Using projects

You can add/update a project’s functions, artifacts, or workflows using set_function(), set_artifact(), set_workflow(), and set various project attributes (parameters, secrets, etc.).

Use the project run() method to run a registered workflow using a pipeline engine (e.g. Kubeflow pipelines). The workflow executes its registered functions in a sequence/graph (DAG). The workflow can reference project parameters, secrets and artifacts by name.

Projects can also be loaded and workflows/pipelines can be executed using the CLI (using mlrun project command).

In this section

Updating and using project functions

Projects host or link to functions that are used in job or workflow runs. You add functions to a project using set_function(). This registers them as part of the project definition (and Yaml file). Alternatively you can create functions using methods like code_to_function() and save them to the DB (under the same project). The preferred approach is to use set_function (which also records the functions in the project spec).

The set_function() method allow you to add/update many types of functions:

  • marketplace functions - load/register a marketplace function into the project (func=”hub://…”)

  • notebook file - convert a notebook file into a function (func=”path/to/file.ipynb”)

  • python file - convert a python file into a function (func=”path/to/file.py”)

  • database function - function stored in MLRun DB (func=”db://project/func-name:version”)

  • function yaml file - read the function object from a yaml file (func=”path/to/file.yaml”)

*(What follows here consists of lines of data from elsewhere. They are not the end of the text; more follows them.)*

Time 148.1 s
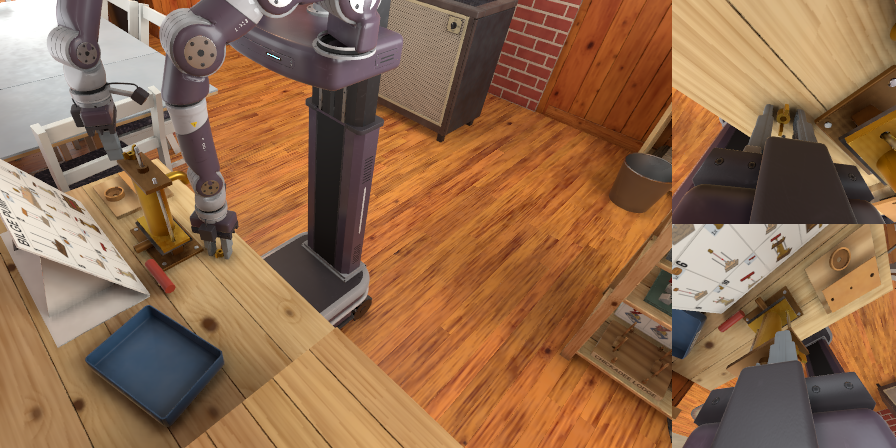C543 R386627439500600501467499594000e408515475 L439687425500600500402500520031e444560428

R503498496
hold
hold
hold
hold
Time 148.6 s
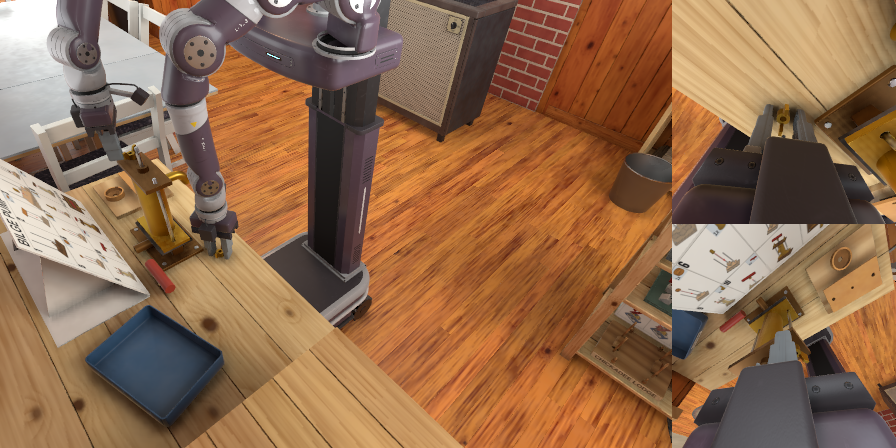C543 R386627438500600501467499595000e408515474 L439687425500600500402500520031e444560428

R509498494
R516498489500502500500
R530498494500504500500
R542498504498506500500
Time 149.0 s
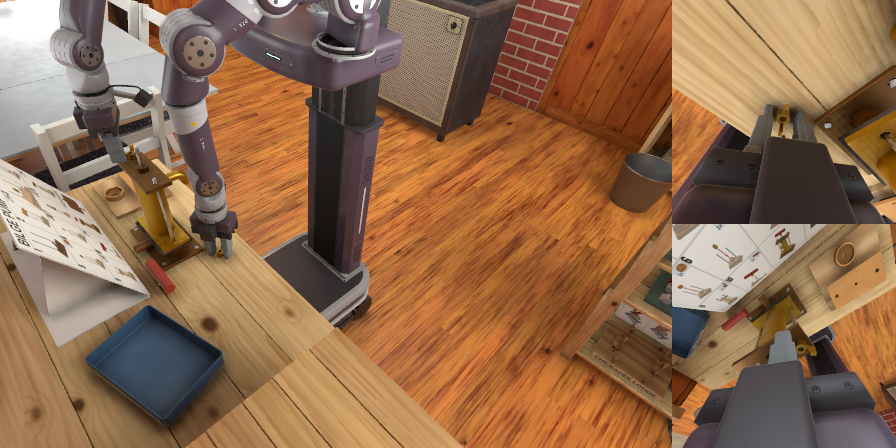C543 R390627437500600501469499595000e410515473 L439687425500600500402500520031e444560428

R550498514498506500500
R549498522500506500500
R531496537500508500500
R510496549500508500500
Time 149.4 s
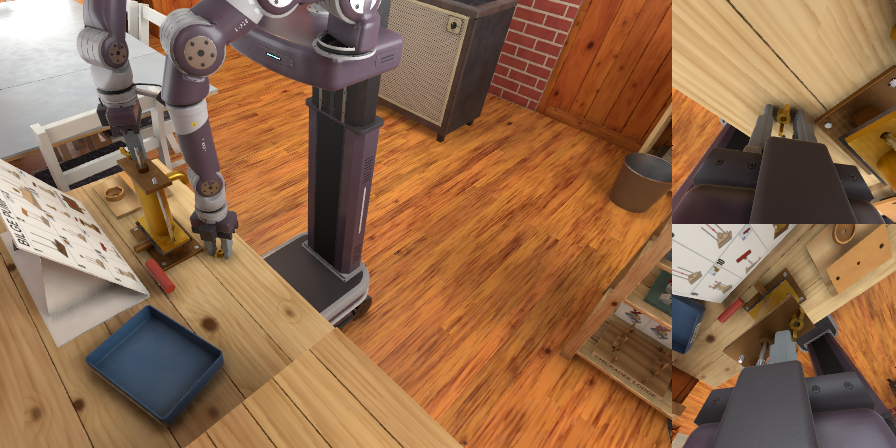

  • inline function spec - save the full function spec in the project definition file (func=func_object), not recommended

When loading a function from code file (py, ipynb) you should also specify a container image and the runtime kind (will use job kind as default). You can optionally specify the function handler (the function handler to invoke), and a name.

If the function is not a single file function, and it requires access to multiple files/libraries in the project, you should set the with_repo=True to add the entire repo code into the destination container during build or run time.

Note

When using with_repo=True the functions need to be deployed (function.deploy()) to build a container, unless you set project.spec.load_source_on_run=True which instructs MLRun to load the git/archive repo into the function container at run time and do not require a build (this is simpler when developing, for production its preferred to build the image with the code)

Examples:

    project.set_function('hub://sklearn_classifier', 'train')
    project.set_function('http://.../mynb.ipynb', 'test', image="mlrun/mlrun")
    project.set_function('./src/mycode.py', 'ingest',
                         image='myrepo/ing:latest', with_repo=True)
    project.set_function('db://project/func-name:version')
    project.set_function('./func.yaml')
    project.set_function(func_object)

once functions are registered or saved in the project we can get their function object using project.get_function(key).

example:

    # get the data-prep function, add volume mount and run it with data input
    project.get_function("data-prep").apply(v3io_mount())
    run = project.run_function("data-prep", inputs={"data": data_url})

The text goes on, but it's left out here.